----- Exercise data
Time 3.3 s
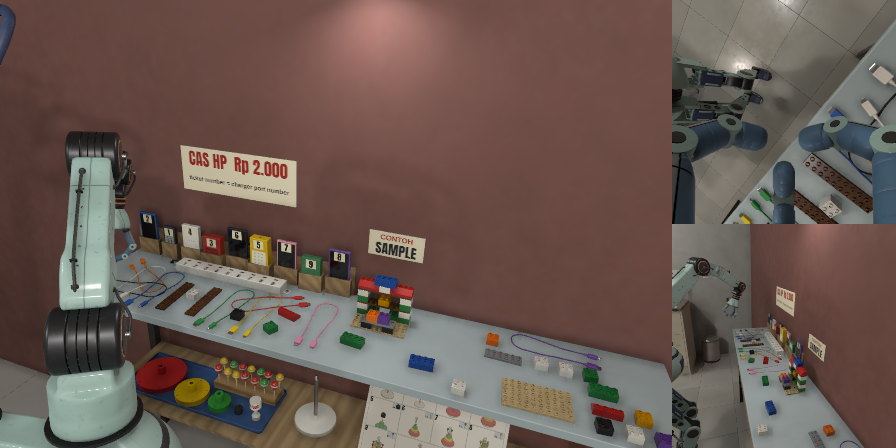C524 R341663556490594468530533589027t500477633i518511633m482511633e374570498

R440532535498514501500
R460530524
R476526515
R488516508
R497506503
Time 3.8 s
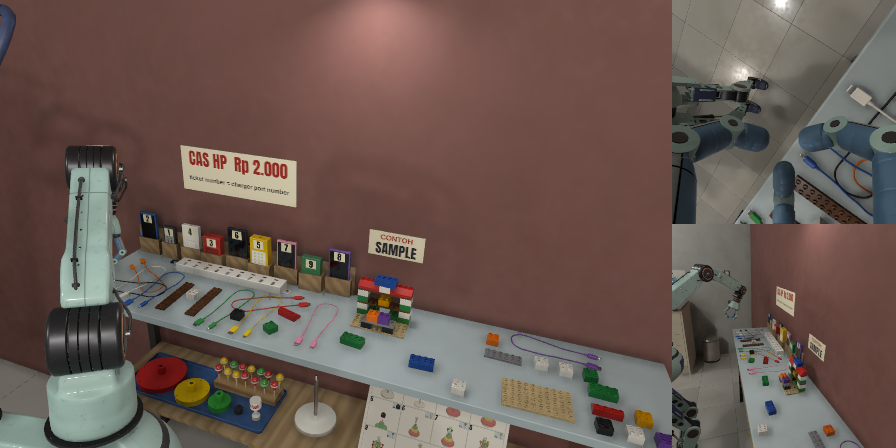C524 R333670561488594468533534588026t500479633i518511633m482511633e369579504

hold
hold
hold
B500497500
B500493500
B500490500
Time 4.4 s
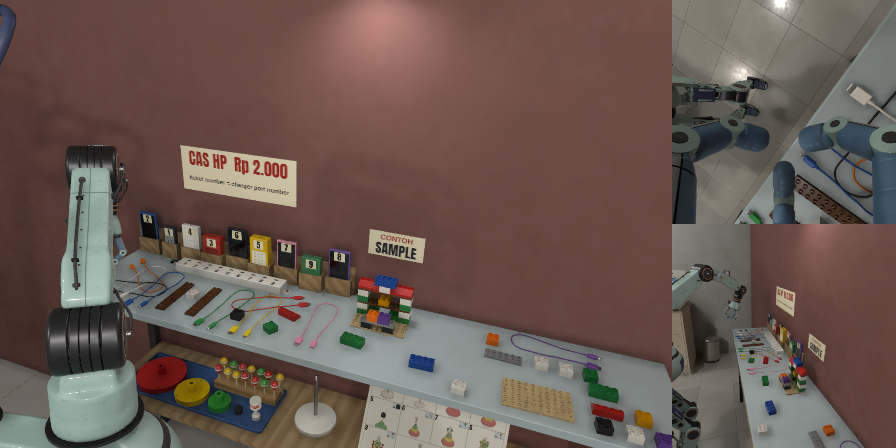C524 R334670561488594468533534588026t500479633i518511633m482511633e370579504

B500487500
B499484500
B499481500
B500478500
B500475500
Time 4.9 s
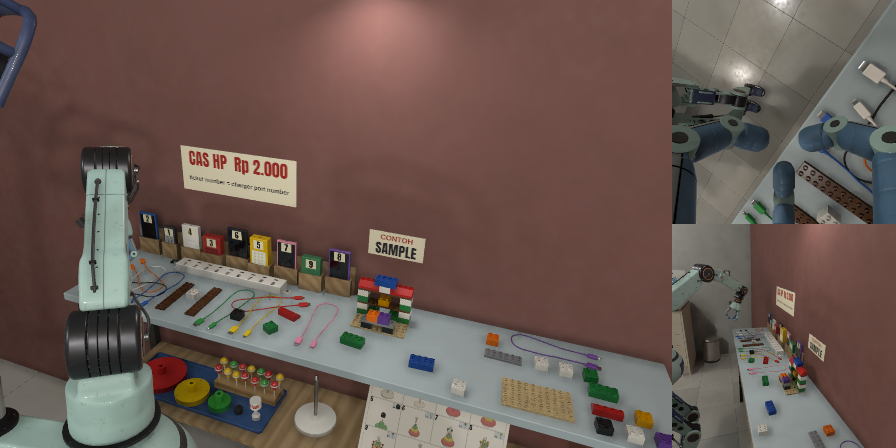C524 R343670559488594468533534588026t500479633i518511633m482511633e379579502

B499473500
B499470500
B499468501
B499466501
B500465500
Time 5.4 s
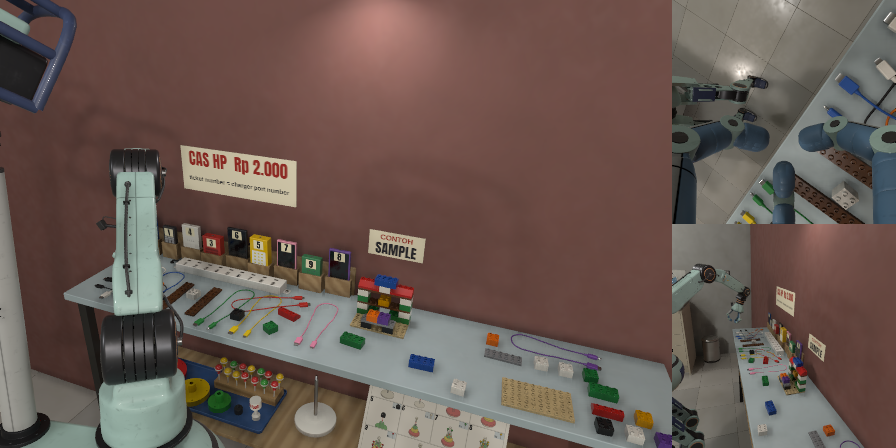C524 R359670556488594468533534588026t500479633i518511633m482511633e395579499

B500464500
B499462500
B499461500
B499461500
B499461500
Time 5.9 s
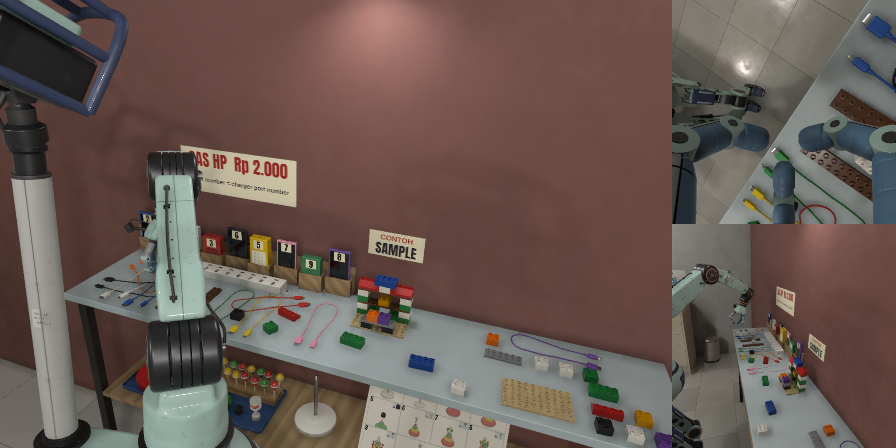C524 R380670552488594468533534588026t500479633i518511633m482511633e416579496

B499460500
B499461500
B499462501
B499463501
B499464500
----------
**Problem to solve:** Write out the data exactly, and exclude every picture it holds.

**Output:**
Time 3.3 s
C524 R341663556490594468530533589027t500477633i518511633m482511633e374570498

R440532535498514501500
R460530524
R476526515
R488516508
R497506503
Time 3.8 s
C524 R333670561488594468533534588026t500479633i518511633m482511633e369579504

hold
hold
hold
B500497500
B500493500
B500490500
Time 4.4 s
C524 R334670561488594468533534588026t500479633i518511633m482511633e370579504

B500487500
B499484500
B499481500
B500478500
B500475500
Time 4.9 s
C524 R343670559488594468533534588026t500479633i518511633m482511633e379579502

B499473500
B499470500
B499468501
B499466501
B500465500
Time 5.4 s
C524 R359670556488594468533534588026t500479633i518511633m482511633e395579499

B500464500
B499462500
B499461500
B499461500
B499461500
Time 5.9 s
C524 R380670552488594468533534588026t500479633i518511633m482511633e416579496

B499460500
B499461500
B499462501
B499463501
B499464500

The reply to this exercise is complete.